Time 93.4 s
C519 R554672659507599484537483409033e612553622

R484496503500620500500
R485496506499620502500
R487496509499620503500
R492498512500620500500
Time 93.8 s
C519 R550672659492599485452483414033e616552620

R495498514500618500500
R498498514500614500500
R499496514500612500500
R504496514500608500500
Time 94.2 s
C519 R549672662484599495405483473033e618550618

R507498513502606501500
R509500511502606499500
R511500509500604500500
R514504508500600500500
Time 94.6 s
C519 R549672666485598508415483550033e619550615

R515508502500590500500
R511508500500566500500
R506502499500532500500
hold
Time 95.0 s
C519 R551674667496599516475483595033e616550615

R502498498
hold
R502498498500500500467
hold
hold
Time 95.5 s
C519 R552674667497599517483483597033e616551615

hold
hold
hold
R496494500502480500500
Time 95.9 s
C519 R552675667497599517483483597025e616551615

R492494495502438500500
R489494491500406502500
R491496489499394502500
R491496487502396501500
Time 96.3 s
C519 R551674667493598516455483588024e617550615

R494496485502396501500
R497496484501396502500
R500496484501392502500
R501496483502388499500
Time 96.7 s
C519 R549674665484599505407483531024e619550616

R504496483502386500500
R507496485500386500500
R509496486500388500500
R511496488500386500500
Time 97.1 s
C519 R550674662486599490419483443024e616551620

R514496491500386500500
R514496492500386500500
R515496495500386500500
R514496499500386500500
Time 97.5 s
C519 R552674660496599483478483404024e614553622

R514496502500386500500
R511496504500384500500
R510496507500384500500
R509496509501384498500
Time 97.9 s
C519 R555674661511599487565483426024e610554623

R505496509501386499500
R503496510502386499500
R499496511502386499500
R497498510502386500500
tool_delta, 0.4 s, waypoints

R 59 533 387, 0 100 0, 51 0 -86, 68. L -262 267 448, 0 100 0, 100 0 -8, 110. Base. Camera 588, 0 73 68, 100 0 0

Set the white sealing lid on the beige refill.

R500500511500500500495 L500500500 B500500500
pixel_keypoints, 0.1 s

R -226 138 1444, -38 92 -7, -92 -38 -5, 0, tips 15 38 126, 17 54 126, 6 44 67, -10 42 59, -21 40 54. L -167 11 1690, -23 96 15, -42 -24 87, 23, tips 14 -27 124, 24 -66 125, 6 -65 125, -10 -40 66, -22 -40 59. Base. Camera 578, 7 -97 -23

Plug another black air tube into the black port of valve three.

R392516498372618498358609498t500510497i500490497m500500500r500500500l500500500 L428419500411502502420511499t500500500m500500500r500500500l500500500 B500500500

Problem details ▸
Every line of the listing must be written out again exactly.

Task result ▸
Time 93.4 s
C519 R554672659507599484537483409033e612553622

R484496503500620500500
R485496506499620502500
R487496509499620503500
R492498512500620500500
Time 93.8 s
C519 R550672659492599485452483414033e616552620

R495498514500618500500
R498498514500614500500
R499496514500612500500
R504496514500608500500
Time 94.2 s
C519 R549672662484599495405483473033e618550618

R507498513502606501500
R509500511502606499500
R511500509500604500500
R514504508500600500500
Time 94.6 s
C519 R549672666485598508415483550033e619550615

R515508502500590500500
R511508500500566500500
R506502499500532500500
hold
Time 95.0 s
C519 R551674667496599516475483595033e616550615

R502498498
hold
R502498498500500500467
hold
hold
Time 95.5 s
C519 R552674667497599517483483597033e616551615

hold
hold
hold
R496494500502480500500
Time 95.9 s
C519 R552675667497599517483483597025e616551615

R492494495502438500500
R489494491500406502500
R491496489499394502500
R491496487502396501500
Time 96.3 s
C519 R551674667493598516455483588024e617550615

R494496485502396501500
R497496484501396502500
R500496484501392502500
R501496483502388499500
Time 96.7 s
C519 R549674665484599505407483531024e619550616

R504496483502386500500
R507496485500386500500
R509496486500388500500
R511496488500386500500
Time 97.1 s
C519 R550674662486599490419483443024e616551620

R514496491500386500500
R514496492500386500500
R515496495500386500500
R514496499500386500500
Time 97.5 s
C519 R552674660496599483478483404024e614553622

R514496502500386500500
R511496504500384500500
R510496507500384500500
R509496509501384498500
Time 97.9 s
C519 R555674661511599487565483426024e610554623

R505496509501386499500
R503496510502386499500
R499496511502386499500
R497498510502386500500
tool_delta, 0.4 s, waypoints

R 59 533 387, 0 100 0, 51 0 -86, 68. L -262 267 448, 0 100 0, 100 0 -8, 110. Base. Camera 588, 0 73 68, 100 0 0

Set the white sealing lid on the beige refill.

R500500511500500500495 L500500500 B500500500
pixel_keypoints, 0.1 s

R -226 138 1444, -38 92 -7, -92 -38 -5, 0, tips 15 38 126, 17 54 126, 6 44 67, -10 42 59, -21 40 54. L -167 11 1690, -23 96 15, -42 -24 87, 23, tips 14 -27 124, 24 -66 125, 6 -65 125, -10 -40 66, -22 -40 59. Base. Camera 578, 7 -97 -23

Plug another black air tube into the black port of valve three.

R392516498372618498358609498t500510497i500490497m500500500r500500500l500500500 L428419500411502502420511499t500500500m500500500r500500500l500500500 B500500500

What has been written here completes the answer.